En segundo lugar, quiero detenerme ahora en un detalle dramático. Es muy triste que, siendo verdad que en el Hijo hayan sido creadas todas las cosas en los cielos y en la tierra, que todo haya sido creado por él y para él, se haga uno de nosotros y nos diga el texto de hoy: “El mundo no lo conoció. Vino a su casa, y los suyos no lo recibieron”. El Hijo de Dios no ha sido acogido con los brazos abiertos, sino rechazado. Toda la historia de Jesús es una historia de precariedad, de indigencia, de rechazo, de persecución y de muerte.

Piensa ahora en ti. Tú que has sido creado también por Dios, a imagen y semejanza suya, ¿acoges a Jesús en tu vida o encuentra también rechazo en ti?
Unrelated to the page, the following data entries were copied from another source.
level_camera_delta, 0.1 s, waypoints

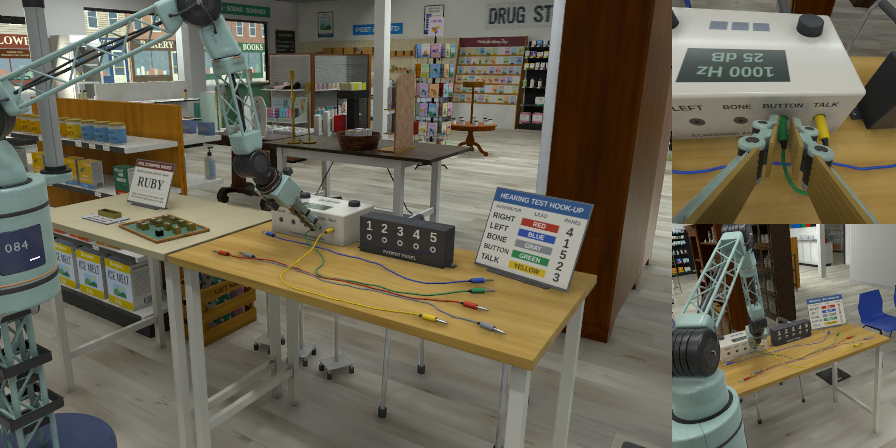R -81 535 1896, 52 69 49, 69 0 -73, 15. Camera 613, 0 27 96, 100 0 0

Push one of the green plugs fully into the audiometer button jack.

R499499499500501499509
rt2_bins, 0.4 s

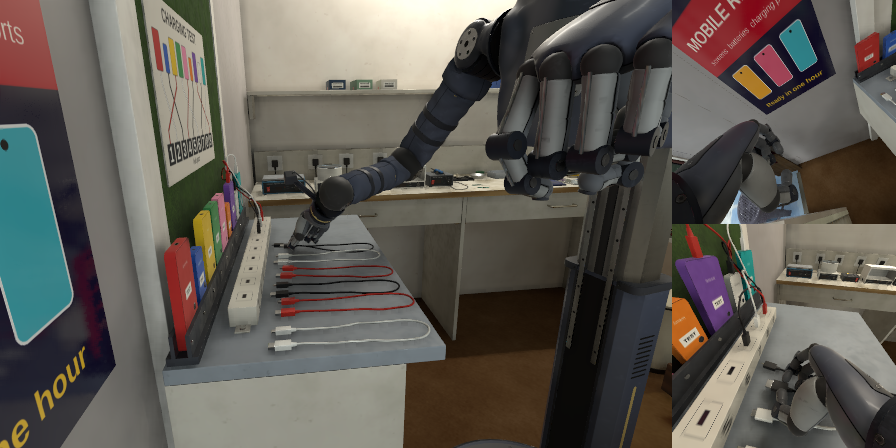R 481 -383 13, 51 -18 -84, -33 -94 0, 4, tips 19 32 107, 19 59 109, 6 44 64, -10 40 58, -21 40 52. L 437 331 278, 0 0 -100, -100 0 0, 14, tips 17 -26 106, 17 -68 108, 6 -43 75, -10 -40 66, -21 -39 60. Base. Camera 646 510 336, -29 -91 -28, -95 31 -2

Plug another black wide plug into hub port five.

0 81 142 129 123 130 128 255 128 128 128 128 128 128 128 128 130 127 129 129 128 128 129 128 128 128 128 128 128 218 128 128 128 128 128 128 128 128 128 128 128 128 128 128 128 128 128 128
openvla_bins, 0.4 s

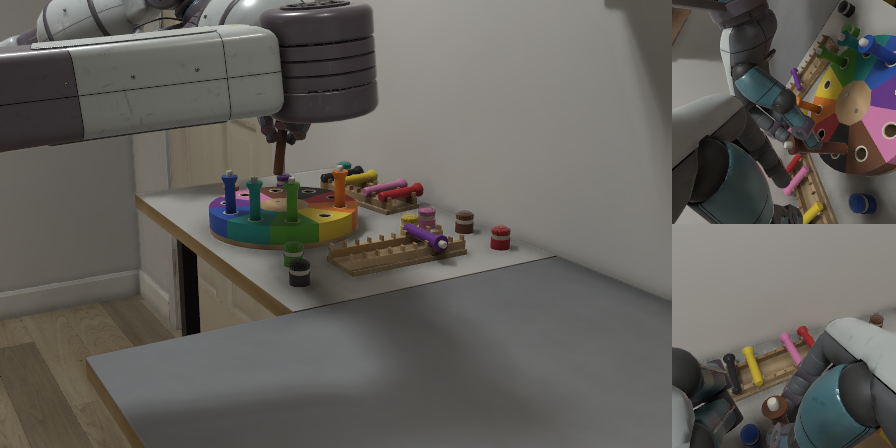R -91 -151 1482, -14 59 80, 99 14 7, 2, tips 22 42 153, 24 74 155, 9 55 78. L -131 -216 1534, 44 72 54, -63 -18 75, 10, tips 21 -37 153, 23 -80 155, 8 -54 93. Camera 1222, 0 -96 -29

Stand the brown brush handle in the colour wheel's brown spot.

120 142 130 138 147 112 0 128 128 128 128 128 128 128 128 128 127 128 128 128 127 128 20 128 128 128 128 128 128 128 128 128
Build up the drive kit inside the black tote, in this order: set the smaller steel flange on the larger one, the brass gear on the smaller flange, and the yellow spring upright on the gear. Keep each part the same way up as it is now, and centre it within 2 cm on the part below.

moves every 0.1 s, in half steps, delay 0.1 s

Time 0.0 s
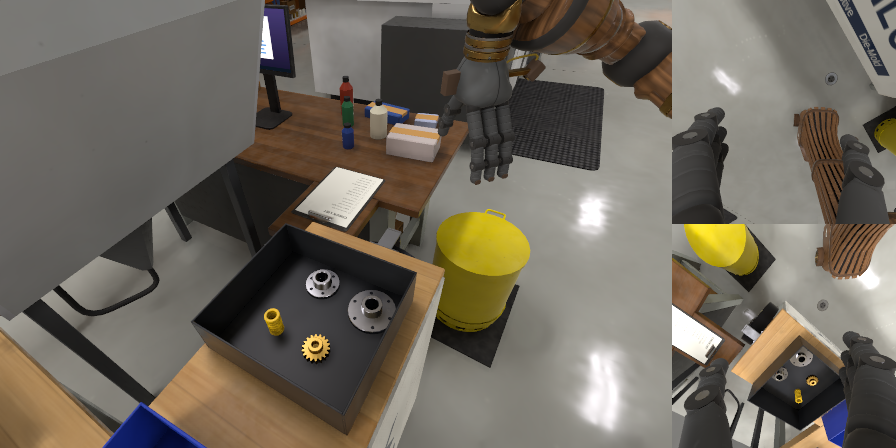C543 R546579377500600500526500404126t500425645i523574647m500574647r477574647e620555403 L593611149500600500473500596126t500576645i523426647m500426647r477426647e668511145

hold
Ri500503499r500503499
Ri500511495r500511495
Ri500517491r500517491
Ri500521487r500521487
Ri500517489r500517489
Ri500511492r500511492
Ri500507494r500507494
Acógelo sin dudar, como un hijo amado de Dios. Te lo dice hoy el texto: “A cuantos lo recibieron, les dio poder de ser hijos de Dios”. De su plenitud recibirás gracia tras gracia.

En tercer lugar, quiero fijarme en la última parte de este texto: “La ley se dio por medio de Moisés, la gracia y la verdad nos han llegado por medio de Jesucristo”. El pueblo de Dios, por medio de Moisés, recibió del Señor una ley, un modo de relacionarse adecuadamente con él. Pero esto es insuficiente. Es más, dirá San Pablo que la ley sólo engendró conciencia de pecado. En Jesús se nos ha dado algo infinitamente mayor y mejor. No una ley, unas normas, unas palabras, un modo de vivir. Jesús nos ha traído al mismo Dios, su gracia y su verdad. No hay nada mayor que Jesús y nada vendrá mayor que él. Termina el texto diciendo: “A Dios nadie lo ha visto jamás: Dios unigénito, que está en el seno del Padre, es quien lo ha dado a conocer”. Dicho de otro modo, Jesús te ha revelado a Dios, el misterio de Dios ha quedado resuelto en Jesús.

¿Crees en el Dios de Jesucristo, en el Dios vivo y verdadero, amoroso, paciente y tierno que él te revela?

CONCLUSIÓN

Pues que este evangelio te lleve a reconocer la presencia de Dios en todas las cosas, a recibirle de verdad en tu vida, a acogerle con fe, esperanza y amor, y a emocionarte con el descubrimiento de un Dios que es maravillosamente increíble.

ORACIÓN

Dios, Padre bueno, nunca dejas de sorprender a tus hijos. Porque tu amor es infinito, porque te has comprometido hasta el final, porque nos haces partícipes de tu felicidad infinita, gracias, Señor.